Wayback to the Future

A prototype of netarkivets wayback has been implemented.

Here is a comparison of dependencies between wayback and netarchivesuite.

A proto-prototype of netarkivets wayback has now been implemented.

The implementation of Wayback as an interface to the netarkivet collection is envisaged as a three-phase project:

Establishing a Basic Wayback System (BWS)
Customising the Basic Wayback System and analysis of special requirements for scaling and automation for an Advanced Wayback System (AWS)
Implementation of Advanced Wayback System

Wayback is implemented as a java web-application running in tomcat. It has three major components which need to be configured:

resourceIndex
resourceStore
replay

The replay mode, ie how archived webpages are presented to the viewer, is highly configurable and at some point we will need to address the various options to determine which one(s) are most suitable for us. In the meantime, the default, which uses url rewriting, is certainly good enough for the purposes of building a working installation. The BWS we will therefore use the default replay interface.

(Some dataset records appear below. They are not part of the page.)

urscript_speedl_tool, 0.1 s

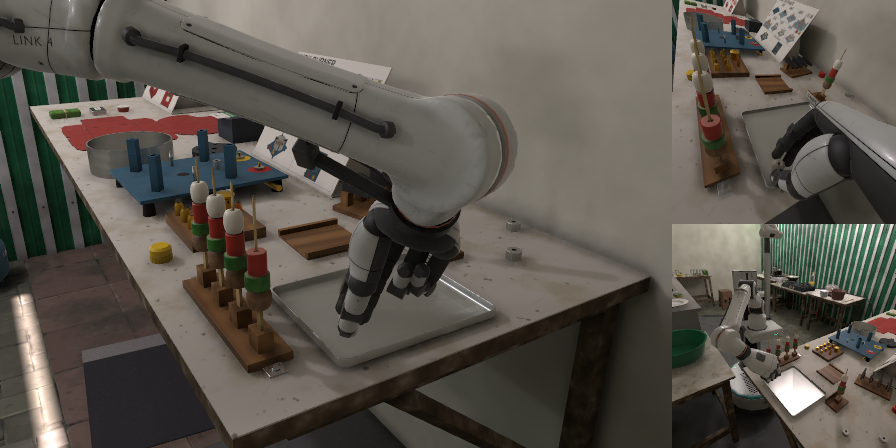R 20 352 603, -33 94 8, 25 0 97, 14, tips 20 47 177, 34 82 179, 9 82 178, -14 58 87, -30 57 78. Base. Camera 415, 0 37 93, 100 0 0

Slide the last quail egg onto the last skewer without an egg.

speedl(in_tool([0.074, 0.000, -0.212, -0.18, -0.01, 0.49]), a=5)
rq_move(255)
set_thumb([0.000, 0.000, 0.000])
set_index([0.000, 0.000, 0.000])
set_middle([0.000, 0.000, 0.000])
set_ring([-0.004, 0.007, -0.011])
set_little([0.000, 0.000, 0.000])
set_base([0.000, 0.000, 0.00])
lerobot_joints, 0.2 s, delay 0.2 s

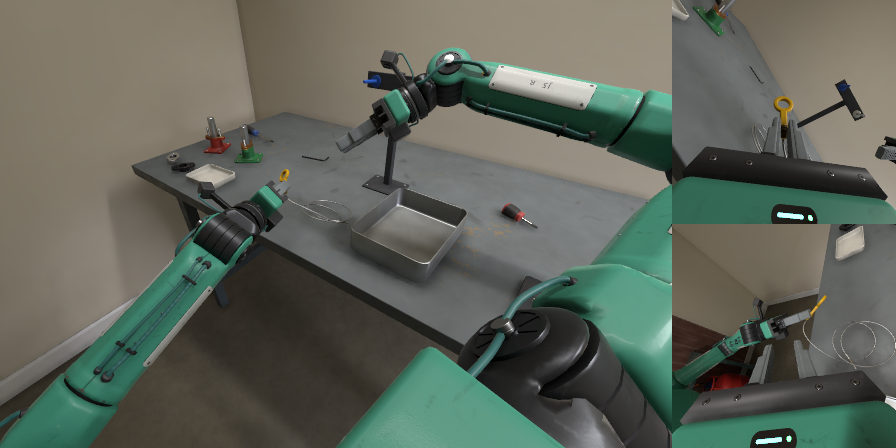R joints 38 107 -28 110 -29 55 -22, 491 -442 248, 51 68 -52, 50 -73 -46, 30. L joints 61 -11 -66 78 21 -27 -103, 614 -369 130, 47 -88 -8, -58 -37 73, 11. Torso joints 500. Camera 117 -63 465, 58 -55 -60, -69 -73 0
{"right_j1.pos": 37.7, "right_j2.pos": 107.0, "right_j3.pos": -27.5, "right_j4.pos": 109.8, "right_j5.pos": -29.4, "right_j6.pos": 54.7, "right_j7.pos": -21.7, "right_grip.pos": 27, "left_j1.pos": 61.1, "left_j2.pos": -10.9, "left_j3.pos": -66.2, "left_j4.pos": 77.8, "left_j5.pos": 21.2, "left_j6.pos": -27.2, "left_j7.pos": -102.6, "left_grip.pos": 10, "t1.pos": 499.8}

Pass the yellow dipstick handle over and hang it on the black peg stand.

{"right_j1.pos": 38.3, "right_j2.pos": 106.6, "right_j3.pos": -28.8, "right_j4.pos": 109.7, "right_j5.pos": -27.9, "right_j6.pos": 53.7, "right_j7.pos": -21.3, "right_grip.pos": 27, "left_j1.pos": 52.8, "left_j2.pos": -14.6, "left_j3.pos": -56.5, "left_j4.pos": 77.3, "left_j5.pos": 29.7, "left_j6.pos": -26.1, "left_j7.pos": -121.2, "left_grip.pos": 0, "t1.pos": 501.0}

Phase 1: Implementation of Basic Wayback System

The architecture for the BWS, as dicussed in the Odense meeting, is as follows:

In this architecture, there are two installations of Wayback to be configured: one for index-searching only, and one for interaction with clients and the arcrepository. In order to achieve a functional BWS we will need both a functioning resourceIndex and a functioning resourceStore. The tasks for Phase 1 are therefore divided into two assignment groups.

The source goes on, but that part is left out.